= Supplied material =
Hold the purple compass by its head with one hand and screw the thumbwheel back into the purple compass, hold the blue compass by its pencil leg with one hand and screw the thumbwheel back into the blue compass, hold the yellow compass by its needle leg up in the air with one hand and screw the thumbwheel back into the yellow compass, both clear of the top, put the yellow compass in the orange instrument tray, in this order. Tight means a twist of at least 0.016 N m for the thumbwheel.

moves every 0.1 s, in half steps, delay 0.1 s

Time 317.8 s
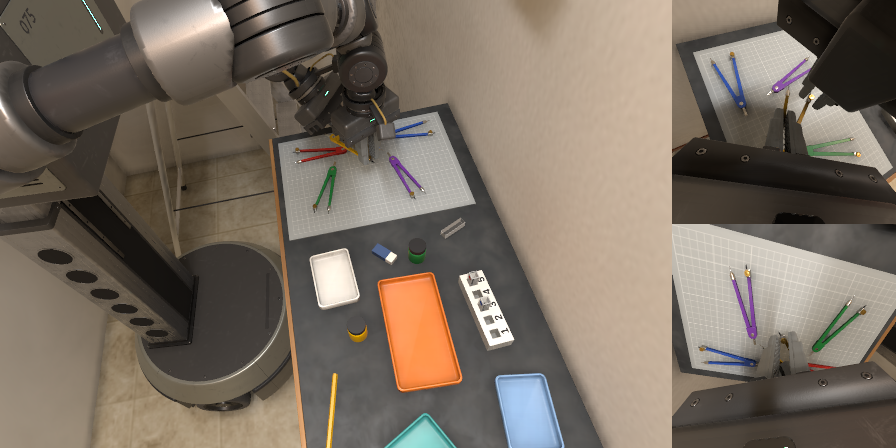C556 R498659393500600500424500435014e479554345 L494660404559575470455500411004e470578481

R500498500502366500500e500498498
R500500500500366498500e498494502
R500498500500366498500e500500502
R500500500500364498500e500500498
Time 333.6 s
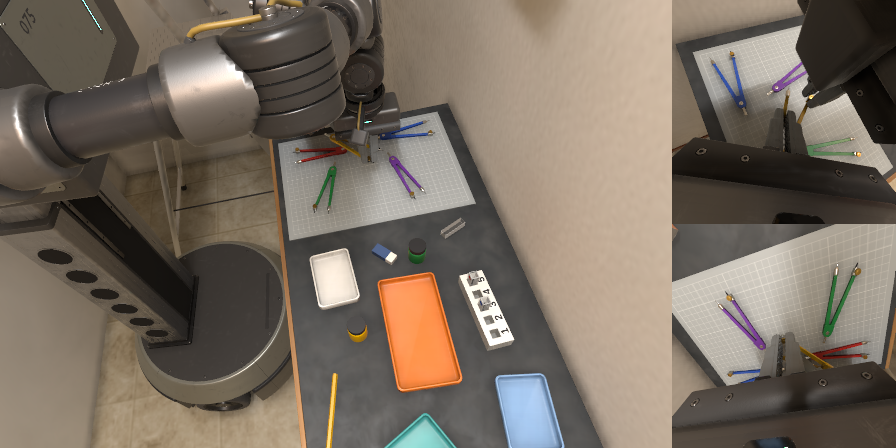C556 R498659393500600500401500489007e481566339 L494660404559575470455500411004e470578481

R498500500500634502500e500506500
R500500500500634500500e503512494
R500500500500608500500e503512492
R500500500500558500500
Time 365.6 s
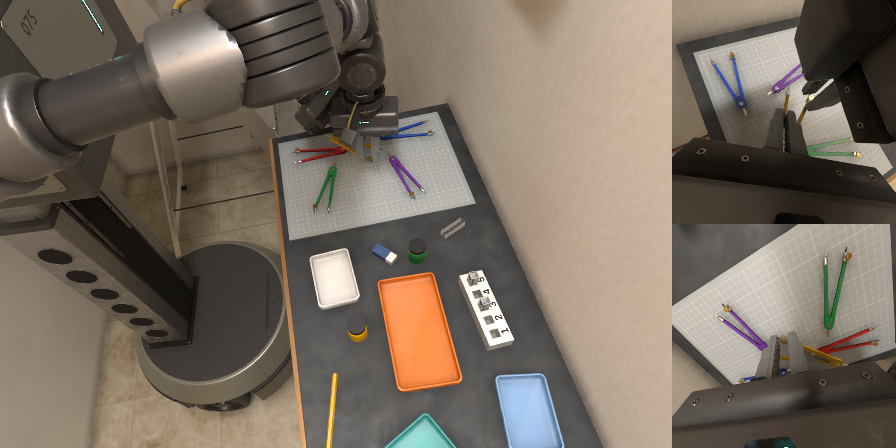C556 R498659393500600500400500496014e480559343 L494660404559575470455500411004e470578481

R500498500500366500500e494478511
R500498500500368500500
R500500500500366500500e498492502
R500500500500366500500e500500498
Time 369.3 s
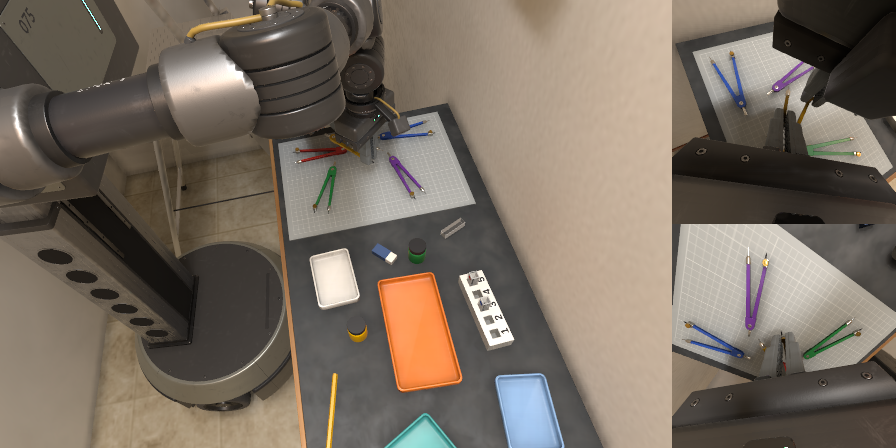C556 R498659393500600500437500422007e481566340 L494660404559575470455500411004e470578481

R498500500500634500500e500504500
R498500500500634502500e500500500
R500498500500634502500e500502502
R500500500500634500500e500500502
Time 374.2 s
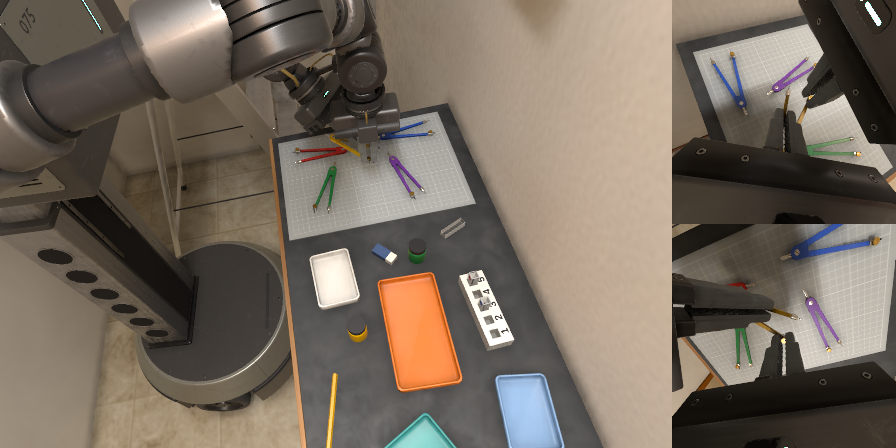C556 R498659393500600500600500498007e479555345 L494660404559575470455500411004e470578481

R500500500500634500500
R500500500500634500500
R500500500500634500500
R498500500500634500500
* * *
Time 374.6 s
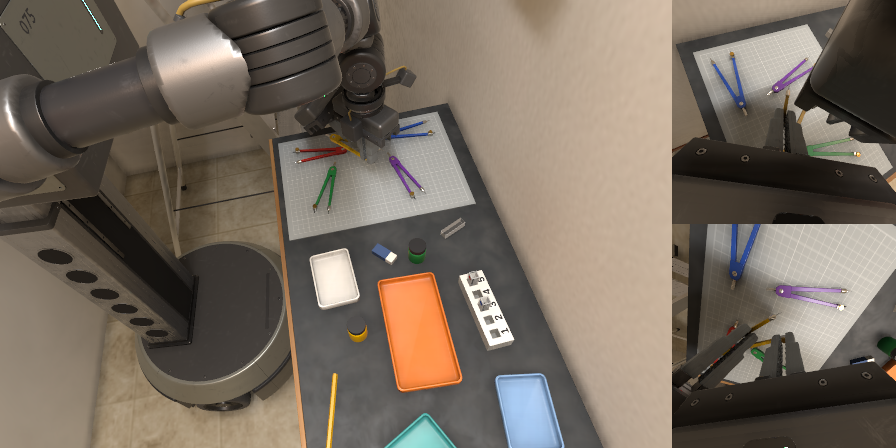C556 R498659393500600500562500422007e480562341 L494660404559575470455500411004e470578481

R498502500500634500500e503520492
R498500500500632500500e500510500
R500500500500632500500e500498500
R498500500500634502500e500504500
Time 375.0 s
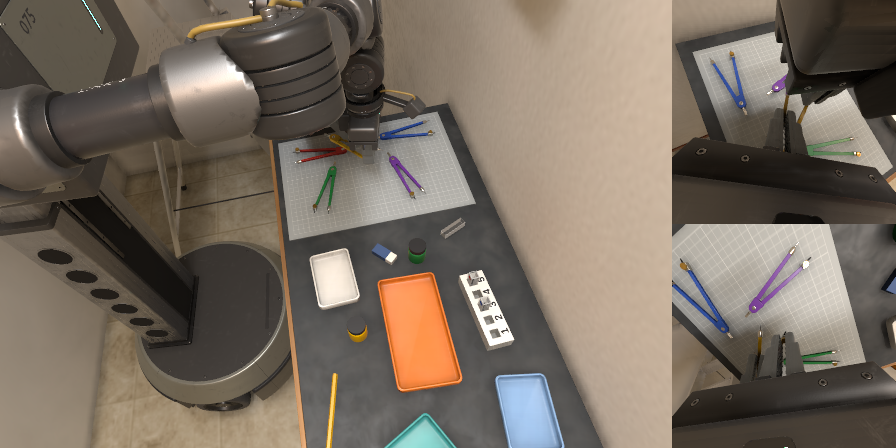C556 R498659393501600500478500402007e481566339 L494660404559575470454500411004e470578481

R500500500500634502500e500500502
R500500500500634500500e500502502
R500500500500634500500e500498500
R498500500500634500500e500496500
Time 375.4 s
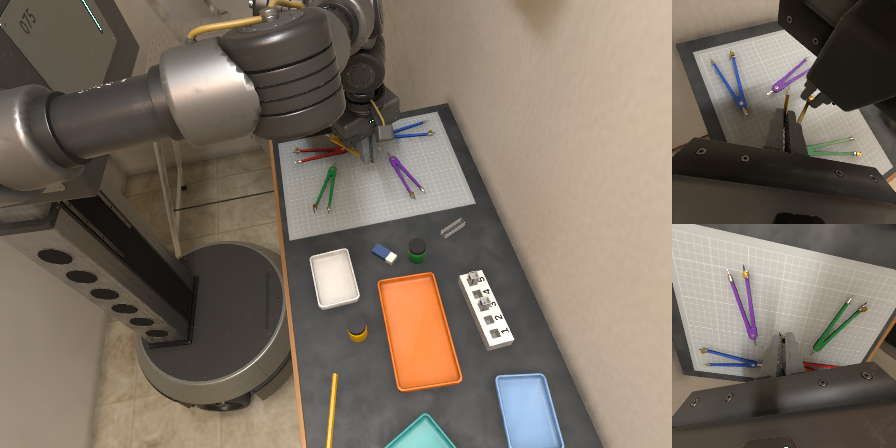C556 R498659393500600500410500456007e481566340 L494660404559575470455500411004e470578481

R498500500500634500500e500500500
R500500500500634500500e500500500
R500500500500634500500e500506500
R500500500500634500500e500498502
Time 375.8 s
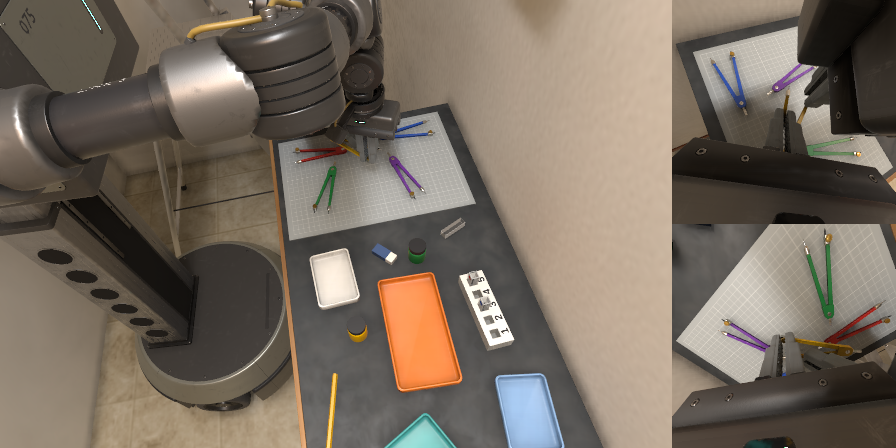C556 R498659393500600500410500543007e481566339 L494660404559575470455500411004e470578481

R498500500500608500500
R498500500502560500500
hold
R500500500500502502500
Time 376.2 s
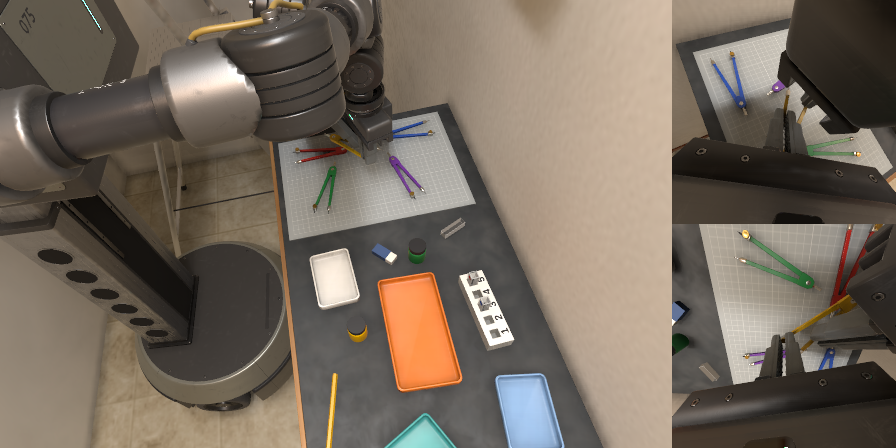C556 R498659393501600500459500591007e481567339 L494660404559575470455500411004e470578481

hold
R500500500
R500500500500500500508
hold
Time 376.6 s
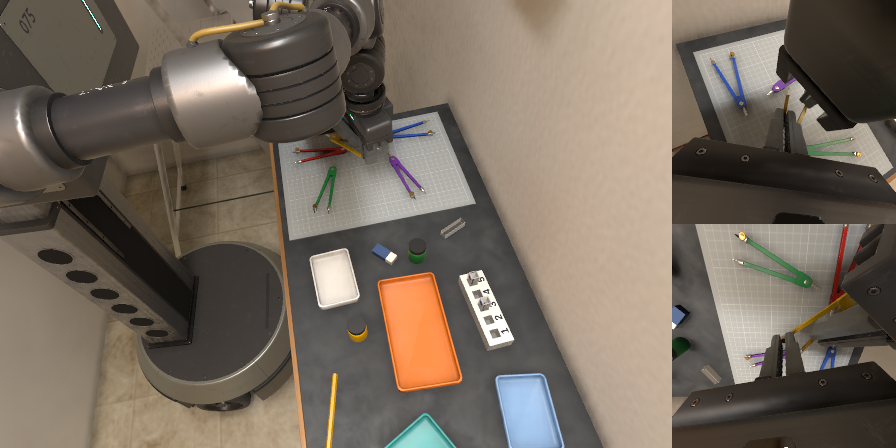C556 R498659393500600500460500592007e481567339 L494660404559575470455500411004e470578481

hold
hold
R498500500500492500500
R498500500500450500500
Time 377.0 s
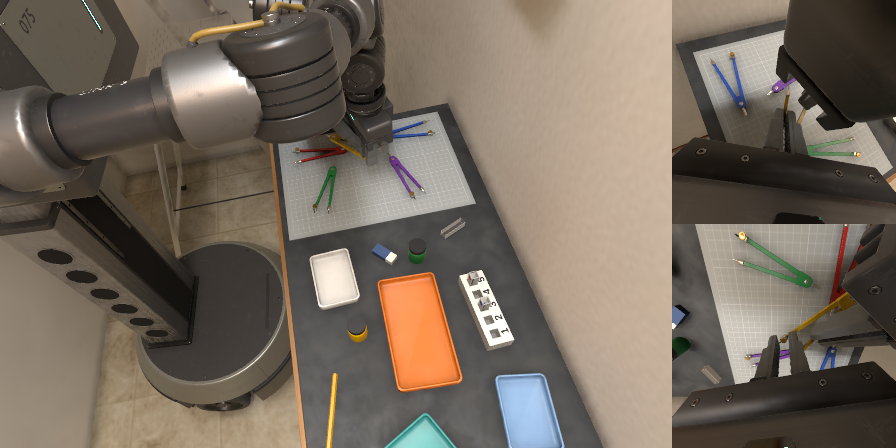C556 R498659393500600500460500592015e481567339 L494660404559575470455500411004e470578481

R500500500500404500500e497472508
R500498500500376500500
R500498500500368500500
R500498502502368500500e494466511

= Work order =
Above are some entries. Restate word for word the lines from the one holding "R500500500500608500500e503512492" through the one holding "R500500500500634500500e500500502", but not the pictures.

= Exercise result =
R500500500500608500500e503512492
R500500500500558500500
Time 365.6 s
C556 R498659393500600500400500496014e480559343 L494660404559575470455500411004e470578481

R500498500500366500500e494478511
R500498500500368500500
R500500500500366500500e498492502
R500500500500366500500e500500498
Time 369.3 s
C556 R498659393500600500437500422007e481566340 L494660404559575470455500411004e470578481

R498500500500634500500e500504500
R498500500500634502500e500500500
R500498500500634502500e500502502
R500500500500634500500e500500502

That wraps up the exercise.